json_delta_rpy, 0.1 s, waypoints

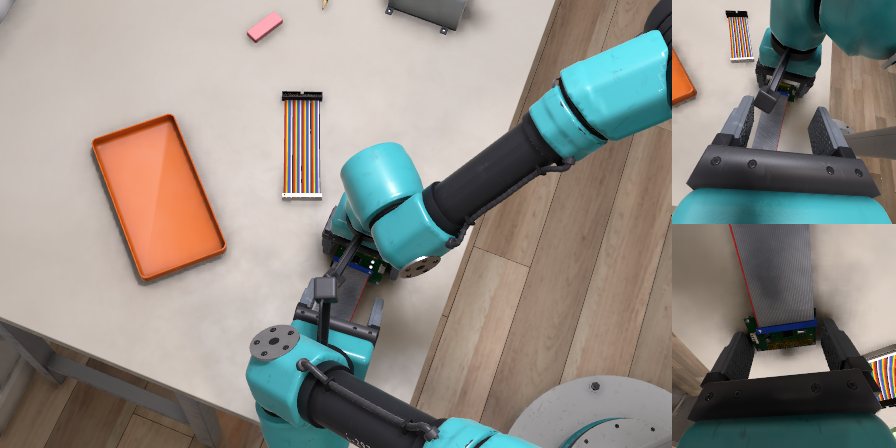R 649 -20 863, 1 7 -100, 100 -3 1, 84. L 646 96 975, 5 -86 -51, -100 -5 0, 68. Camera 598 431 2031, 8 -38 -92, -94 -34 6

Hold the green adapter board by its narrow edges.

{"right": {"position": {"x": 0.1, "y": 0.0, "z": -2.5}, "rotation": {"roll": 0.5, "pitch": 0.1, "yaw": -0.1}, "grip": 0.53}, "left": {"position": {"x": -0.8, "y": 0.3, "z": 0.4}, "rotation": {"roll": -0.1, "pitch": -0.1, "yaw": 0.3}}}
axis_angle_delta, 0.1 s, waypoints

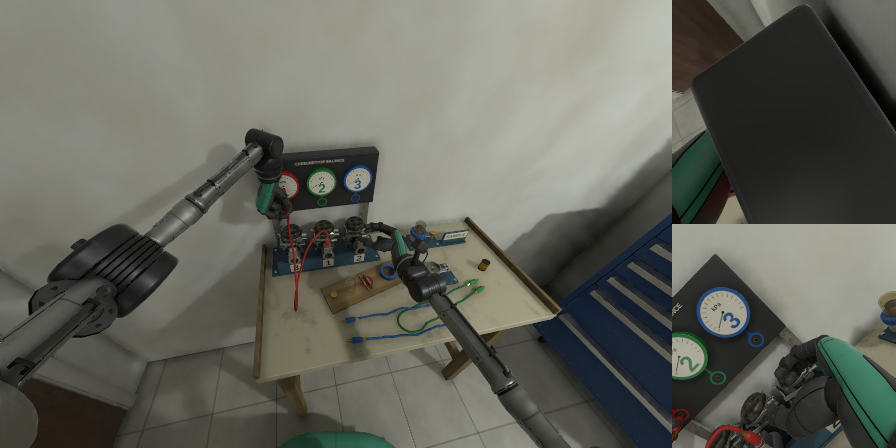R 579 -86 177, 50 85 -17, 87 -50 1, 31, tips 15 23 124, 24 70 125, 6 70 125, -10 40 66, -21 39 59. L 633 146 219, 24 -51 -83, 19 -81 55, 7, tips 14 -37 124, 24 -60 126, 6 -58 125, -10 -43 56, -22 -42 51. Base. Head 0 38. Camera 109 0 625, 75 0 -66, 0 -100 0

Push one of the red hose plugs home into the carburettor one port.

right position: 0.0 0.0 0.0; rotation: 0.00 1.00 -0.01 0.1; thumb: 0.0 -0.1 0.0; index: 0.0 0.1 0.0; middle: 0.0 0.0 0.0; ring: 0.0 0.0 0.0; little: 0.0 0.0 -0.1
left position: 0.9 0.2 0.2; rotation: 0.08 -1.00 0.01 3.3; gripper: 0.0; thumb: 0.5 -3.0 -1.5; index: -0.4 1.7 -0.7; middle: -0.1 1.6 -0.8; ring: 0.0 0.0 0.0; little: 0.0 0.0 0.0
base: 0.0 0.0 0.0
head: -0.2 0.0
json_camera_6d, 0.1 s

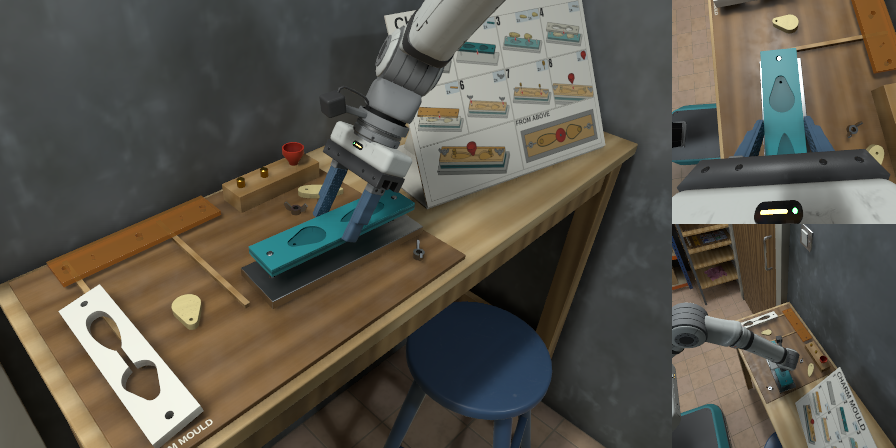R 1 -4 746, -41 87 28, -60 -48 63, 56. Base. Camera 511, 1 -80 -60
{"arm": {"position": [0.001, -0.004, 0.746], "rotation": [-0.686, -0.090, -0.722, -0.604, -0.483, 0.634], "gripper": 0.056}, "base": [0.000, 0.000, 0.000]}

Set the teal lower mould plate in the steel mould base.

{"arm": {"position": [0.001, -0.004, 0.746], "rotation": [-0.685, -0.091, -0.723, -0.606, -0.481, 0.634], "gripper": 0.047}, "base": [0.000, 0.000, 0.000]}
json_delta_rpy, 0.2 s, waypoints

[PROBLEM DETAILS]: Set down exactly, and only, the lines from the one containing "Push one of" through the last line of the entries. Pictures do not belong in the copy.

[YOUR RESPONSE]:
Push one of the red hose plugs home into the carburettor one port.

right position: 0.0 0.0 0.0; rotation: 0.00 1.00 -0.01 0.1; thumb: 0.0 -0.1 0.0; index: 0.0 0.1 0.0; middle: 0.0 0.0 0.0; ring: 0.0 0.0 0.0; little: 0.0 0.0 -0.1
left position: 0.9 0.2 0.2; rotation: 0.08 -1.00 0.01 3.3; gripper: 0.0; thumb: 0.5 -3.0 -1.5; index: -0.4 1.7 -0.7; middle: -0.1 1.6 -0.8; ring: 0.0 0.0 0.0; little: 0.0 0.0 0.0
base: 0.0 0.0 0.0
head: -0.2 0.0
json_camera_6d, 0.1 s

R 1 -4 746, -41 87 28, -60 -48 63, 56. Base. Camera 511, 1 -80 -60
{"arm": {"position": [0.001, -0.004, 0.746], "rotation": [-0.686, -0.090, -0.722, -0.604, -0.483, 0.634], "gripper": 0.056}, "base": [0.000, 0.000, 0.000]}

Set the teal lower mould plate in the steel mould base.

{"arm": {"position": [0.001, -0.004, 0.746], "rotation": [-0.685, -0.091, -0.723, -0.606, -0.481, 0.634], "gripper": 0.047}, "base": [0.000, 0.000, 0.000]}
json_delta_rpy, 0.2 s, waypoints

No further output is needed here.